I agree with a nitpick: you may condition yourself to not care about her. You may also condition yourself to not care about whether or not she responds even if you do still care about her. More accurately, you're conditioning yourself to care less about these things, which may or may not result in not caring at all. And to be fair, part of the problem is that you (the hypothetical you) care too much about whether or not she responds/want to break up with you/whatever and maybe you care too much about her specifically.
I basically want to push back on the idea that saying "fuck it, she's just a girl" is harmful. It might not be, depending. Not that I necessarily think you're saying that, but it's easy to see how someone might interpret you that way.
Yeah, I think we're on the same page.
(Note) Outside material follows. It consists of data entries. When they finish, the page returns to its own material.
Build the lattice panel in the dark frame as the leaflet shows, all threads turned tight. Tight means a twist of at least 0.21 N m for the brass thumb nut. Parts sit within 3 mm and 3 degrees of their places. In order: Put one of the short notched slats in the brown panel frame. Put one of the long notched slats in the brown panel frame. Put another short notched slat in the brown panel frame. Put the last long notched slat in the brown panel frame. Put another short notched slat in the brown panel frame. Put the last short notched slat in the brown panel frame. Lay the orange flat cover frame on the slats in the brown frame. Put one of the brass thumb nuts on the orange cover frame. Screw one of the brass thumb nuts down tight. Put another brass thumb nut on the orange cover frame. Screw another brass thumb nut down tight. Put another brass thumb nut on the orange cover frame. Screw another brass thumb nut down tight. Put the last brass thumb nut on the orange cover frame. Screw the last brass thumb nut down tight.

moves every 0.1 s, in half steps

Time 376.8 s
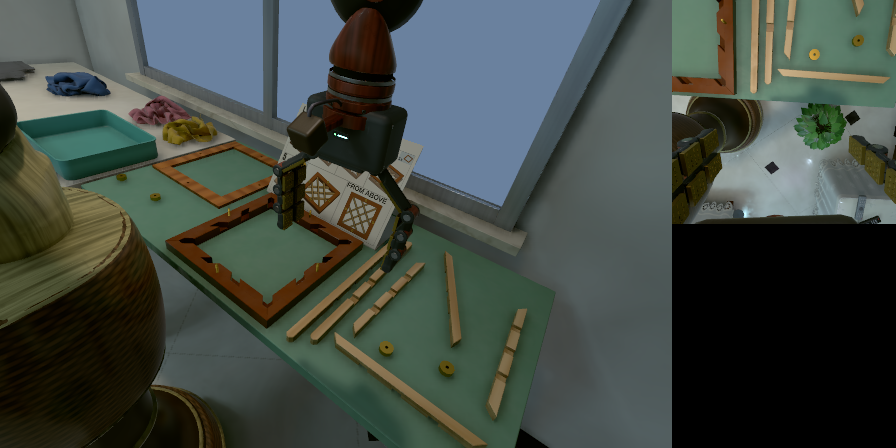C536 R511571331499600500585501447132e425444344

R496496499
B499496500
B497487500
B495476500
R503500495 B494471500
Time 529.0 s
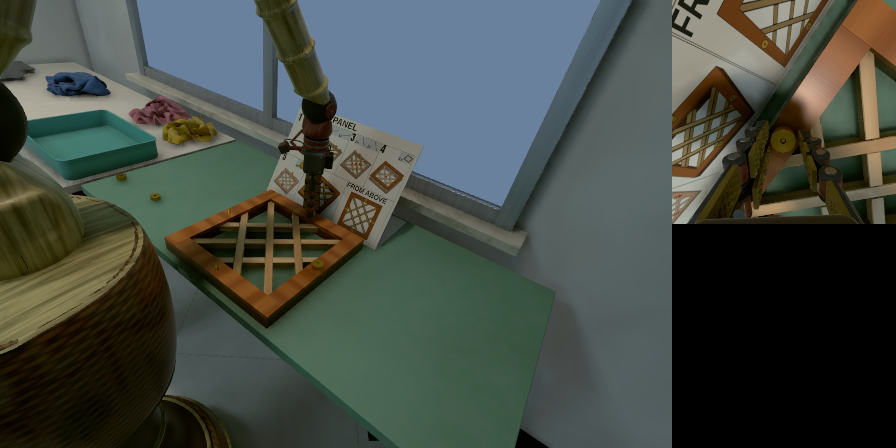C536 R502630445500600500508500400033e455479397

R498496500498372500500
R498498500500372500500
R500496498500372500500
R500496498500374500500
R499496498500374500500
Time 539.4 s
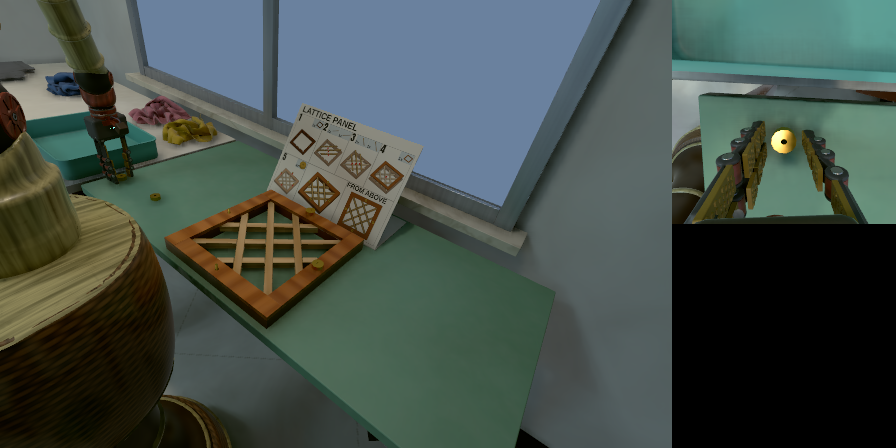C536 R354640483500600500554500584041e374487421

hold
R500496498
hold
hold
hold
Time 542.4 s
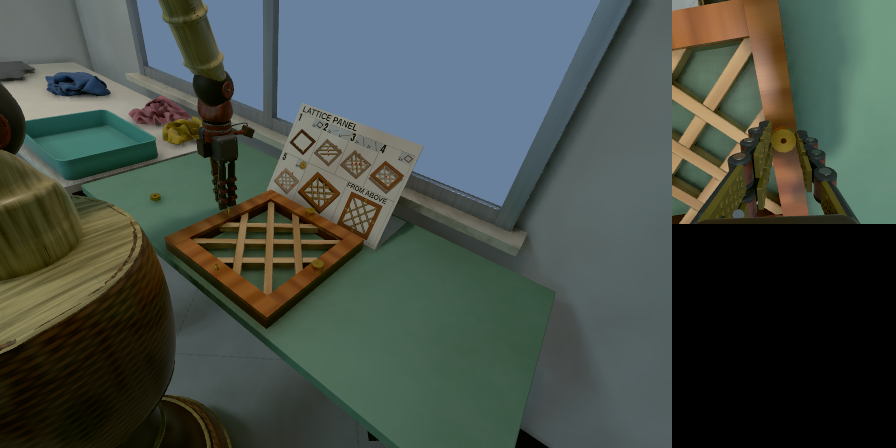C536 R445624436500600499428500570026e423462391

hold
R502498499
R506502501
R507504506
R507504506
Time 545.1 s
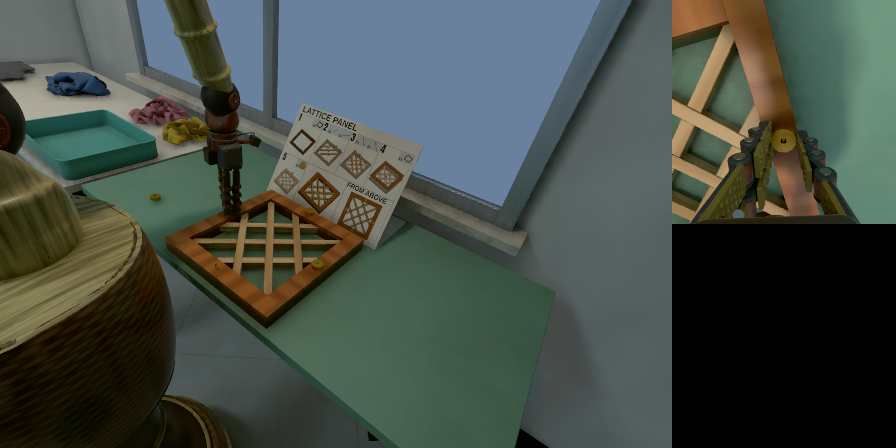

Our general sentiment of "I will remind myself that the situation is not as awful as my anxiety is making me feel" is the same.
I basically want to push back on the idea that saying "fuck it, she's just a girl" is harmful. It might not be, depending.
Right! Depending on what you mean by that, it might not be harmful at all. But I think there's value in being really precise and unambiguous about which things to care less about, because otherwise you might accidentally stop caring about some pretty important things, thoughts being cache-able and all.
I started going out with a fantastic girl a couple of weeks ago. Everything is great, except that whenever I've sent her a text message or email requesting something and haven't received a response yet, I experience significant dysphoric anxiety, fearing that her response will be not just "no" but "no and I don't want to date you any more". This is due to brain chemistry or personal history, take your pick—either seems like a possible explanation to me. But there's certainly no evidence supporting the idea that this is likely to happen, nor is the anxiety helping me prevent it or helping me in any other way.
Does anyone have evidence-based advice, or pointers to same, on dealing with this kind of issue? It is the only splotch on what have otherwise been the best two weeks of my life.